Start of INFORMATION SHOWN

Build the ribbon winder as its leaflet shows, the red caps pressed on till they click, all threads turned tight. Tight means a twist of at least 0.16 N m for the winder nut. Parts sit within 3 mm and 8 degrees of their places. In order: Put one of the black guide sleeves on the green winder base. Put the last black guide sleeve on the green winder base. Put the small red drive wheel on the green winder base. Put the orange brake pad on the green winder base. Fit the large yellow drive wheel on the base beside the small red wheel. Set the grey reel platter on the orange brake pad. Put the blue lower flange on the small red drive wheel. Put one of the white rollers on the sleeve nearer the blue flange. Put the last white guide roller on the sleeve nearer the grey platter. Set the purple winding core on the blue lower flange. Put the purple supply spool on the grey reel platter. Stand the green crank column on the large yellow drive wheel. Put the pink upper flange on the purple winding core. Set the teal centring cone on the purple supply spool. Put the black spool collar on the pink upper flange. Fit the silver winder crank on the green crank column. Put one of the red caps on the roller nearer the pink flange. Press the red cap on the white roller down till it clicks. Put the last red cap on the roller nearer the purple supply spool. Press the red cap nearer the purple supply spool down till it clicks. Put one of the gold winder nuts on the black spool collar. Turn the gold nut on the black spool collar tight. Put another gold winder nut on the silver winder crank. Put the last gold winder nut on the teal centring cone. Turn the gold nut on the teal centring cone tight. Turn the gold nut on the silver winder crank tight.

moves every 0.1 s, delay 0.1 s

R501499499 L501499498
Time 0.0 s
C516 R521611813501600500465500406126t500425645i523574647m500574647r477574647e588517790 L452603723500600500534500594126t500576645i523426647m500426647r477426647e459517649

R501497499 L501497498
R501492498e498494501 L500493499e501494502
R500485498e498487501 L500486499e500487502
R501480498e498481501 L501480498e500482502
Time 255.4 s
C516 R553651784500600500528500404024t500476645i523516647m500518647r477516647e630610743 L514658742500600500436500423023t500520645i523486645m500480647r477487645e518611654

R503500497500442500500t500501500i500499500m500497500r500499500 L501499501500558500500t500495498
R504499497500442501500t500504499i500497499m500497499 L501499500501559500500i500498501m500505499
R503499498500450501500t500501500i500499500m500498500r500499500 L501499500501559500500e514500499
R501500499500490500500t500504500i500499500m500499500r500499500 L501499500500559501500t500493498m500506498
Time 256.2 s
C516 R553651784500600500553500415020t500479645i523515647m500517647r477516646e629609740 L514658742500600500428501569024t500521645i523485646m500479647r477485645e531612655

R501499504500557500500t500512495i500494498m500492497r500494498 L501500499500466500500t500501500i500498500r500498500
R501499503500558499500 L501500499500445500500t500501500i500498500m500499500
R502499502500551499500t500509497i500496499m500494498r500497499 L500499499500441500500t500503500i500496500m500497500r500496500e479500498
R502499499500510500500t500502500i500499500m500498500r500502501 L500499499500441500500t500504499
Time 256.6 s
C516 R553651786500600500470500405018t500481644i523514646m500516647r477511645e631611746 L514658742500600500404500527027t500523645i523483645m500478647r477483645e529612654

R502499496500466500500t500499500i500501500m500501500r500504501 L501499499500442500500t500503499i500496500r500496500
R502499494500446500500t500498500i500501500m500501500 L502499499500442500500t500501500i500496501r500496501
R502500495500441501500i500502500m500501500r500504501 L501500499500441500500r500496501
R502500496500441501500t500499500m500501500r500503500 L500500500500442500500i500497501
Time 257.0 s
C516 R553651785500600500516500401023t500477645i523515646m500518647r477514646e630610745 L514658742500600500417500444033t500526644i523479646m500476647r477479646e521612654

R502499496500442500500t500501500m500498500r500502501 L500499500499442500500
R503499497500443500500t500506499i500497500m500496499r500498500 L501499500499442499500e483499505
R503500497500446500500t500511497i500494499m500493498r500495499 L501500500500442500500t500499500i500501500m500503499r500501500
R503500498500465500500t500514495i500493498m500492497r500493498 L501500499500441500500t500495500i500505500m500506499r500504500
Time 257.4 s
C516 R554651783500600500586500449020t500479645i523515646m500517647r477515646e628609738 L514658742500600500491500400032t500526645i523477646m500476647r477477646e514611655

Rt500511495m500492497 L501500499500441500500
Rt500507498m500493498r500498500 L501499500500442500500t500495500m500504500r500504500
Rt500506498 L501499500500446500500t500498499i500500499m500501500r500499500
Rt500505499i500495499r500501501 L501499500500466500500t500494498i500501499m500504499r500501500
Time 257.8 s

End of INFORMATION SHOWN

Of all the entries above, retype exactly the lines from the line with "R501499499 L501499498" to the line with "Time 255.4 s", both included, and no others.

R501499499 L501499498
Time 0.0 s
C516 R521611813501600500465500406126t500425645i523574647m500574647r477574647e588517790 L452603723500600500534500594126t500576645i523426647m500426647r477426647e459517649

R501497499 L501497498
R501492498e498494501 L500493499e501494502
R500485498e498487501 L500486499e500487502
R501480498e498481501 L501480498e500482502
Time 255.4 s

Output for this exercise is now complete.